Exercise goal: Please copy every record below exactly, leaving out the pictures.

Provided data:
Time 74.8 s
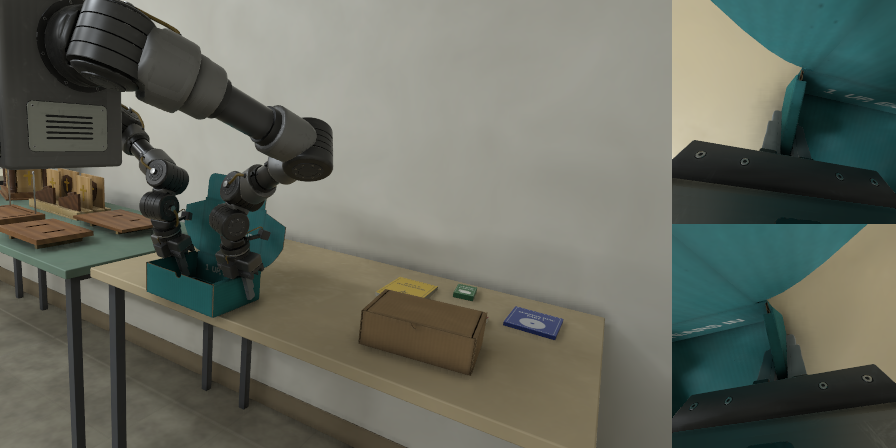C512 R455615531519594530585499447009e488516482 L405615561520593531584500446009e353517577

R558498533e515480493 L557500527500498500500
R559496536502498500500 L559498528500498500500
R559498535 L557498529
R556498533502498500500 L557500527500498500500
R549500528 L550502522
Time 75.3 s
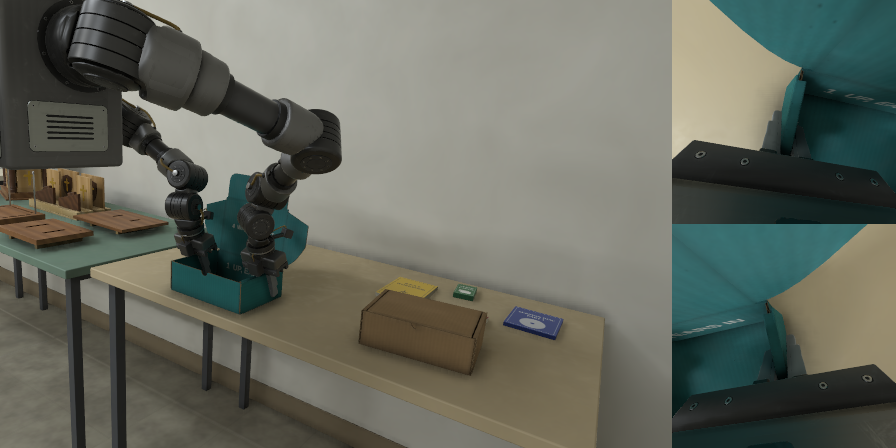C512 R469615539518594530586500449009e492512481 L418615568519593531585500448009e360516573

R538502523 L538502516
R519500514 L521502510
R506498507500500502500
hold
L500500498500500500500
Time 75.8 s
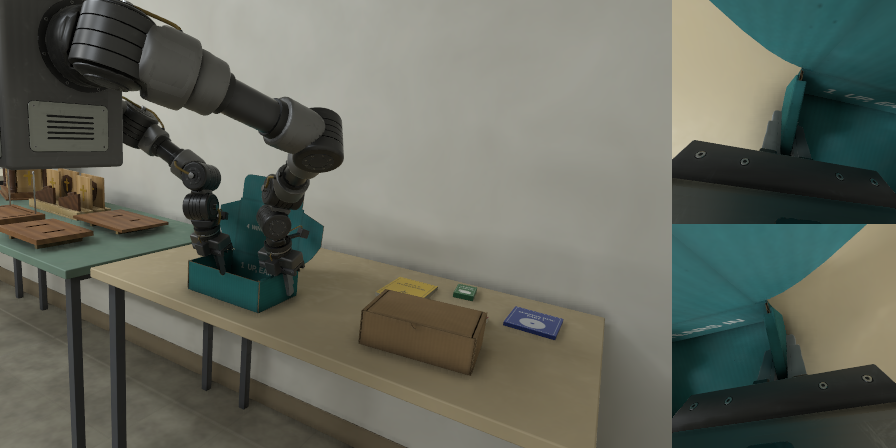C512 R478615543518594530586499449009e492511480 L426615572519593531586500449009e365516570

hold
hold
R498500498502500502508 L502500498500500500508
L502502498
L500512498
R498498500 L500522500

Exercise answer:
Time 74.8 s
C512 R455615531519594530585499447009e488516482 L405615561520593531584500446009e353517577

R558498533e515480493 L557500527500498500500
R559496536502498500500 L559498528500498500500
R559498535 L557498529
R556498533502498500500 L557500527500498500500
R549500528 L550502522
Time 75.3 s
C512 R469615539518594530586500449009e492512481 L418615568519593531585500448009e360516573

R538502523 L538502516
R519500514 L521502510
R506498507500500502500
hold
L500500498500500500500
Time 75.8 s
C512 R478615543518594530586499449009e492511480 L426615572519593531586500449009e365516570

hold
hold
R498500498502500502508 L502500498500500500508
L502502498
L500512498
R498498500 L500522500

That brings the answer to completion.